Machine Learning for Classification of Emotion in Speech
Vivek Sharma1, Chandrabhanu Mishra2, Saroj Meher3, Santosh Mishra4
1Vivek Sharma, Biju Patnaik University of Technology, Rourkela, Odisha, India.
2Chandrabhanu Mishra, Associate Professor, Electronics & instrumentation engineering, College of Engineering and Technology, Bhubaneswar, Odisha, India.
3Saroj Meher, Systems Science and Informatics Unit, Indian Statistical Institute, Bangalore, India.
4Santosh Mishra, Biju Patnaik University of Technology, Rourkela, Odisha, India.

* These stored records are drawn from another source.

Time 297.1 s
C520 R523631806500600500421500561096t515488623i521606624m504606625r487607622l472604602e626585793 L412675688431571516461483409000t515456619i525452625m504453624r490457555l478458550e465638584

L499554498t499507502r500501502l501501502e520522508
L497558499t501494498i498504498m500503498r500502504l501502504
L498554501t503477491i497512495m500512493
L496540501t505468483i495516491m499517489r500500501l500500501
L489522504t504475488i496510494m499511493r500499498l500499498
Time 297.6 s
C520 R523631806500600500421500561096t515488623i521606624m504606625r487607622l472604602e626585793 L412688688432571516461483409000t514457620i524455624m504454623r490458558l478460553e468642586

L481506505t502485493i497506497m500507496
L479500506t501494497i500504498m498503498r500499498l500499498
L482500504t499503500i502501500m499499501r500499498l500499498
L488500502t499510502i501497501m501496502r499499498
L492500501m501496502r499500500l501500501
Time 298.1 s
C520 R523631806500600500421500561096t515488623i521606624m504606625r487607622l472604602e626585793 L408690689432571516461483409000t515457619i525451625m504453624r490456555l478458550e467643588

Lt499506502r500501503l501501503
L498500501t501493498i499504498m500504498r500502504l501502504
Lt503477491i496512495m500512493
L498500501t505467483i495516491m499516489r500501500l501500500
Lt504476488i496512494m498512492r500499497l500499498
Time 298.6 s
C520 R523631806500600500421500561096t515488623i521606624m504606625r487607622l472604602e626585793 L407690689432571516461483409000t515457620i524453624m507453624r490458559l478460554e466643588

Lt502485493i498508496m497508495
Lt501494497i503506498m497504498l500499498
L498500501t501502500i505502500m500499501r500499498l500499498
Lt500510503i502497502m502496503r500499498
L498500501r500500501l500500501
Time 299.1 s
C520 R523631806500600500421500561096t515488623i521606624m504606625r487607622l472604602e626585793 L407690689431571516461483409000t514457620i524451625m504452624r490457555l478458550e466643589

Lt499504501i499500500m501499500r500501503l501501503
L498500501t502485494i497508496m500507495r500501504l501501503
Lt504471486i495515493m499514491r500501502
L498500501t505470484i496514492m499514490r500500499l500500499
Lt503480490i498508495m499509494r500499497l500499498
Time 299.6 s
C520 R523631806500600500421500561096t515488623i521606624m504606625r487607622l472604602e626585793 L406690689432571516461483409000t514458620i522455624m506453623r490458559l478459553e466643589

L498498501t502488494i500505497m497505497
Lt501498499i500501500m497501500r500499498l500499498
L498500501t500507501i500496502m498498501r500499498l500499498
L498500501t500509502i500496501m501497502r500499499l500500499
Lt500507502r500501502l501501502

Manuscript received on January 02, 2020. | Revised Manuscript received on January 15, 2020. | Manuscript published on January 30, 2020. | PP: 2118-2124 | Volume-8 Issue-5, January 2020. | Retrieval Number: E6084018520/2020©BEIESP | DOI: 10.35940/ijrte.E6084.018520
Open Access | Ethics and Policies | Cite | Mendeley
© The Authors. Blue Eyes Intelligence Engineering and Sciences Publication (BEIESP). This is an open access article under the CC BY-NC-ND license (http://creativecommons.org/licenses/by-nc-nd/4.0/)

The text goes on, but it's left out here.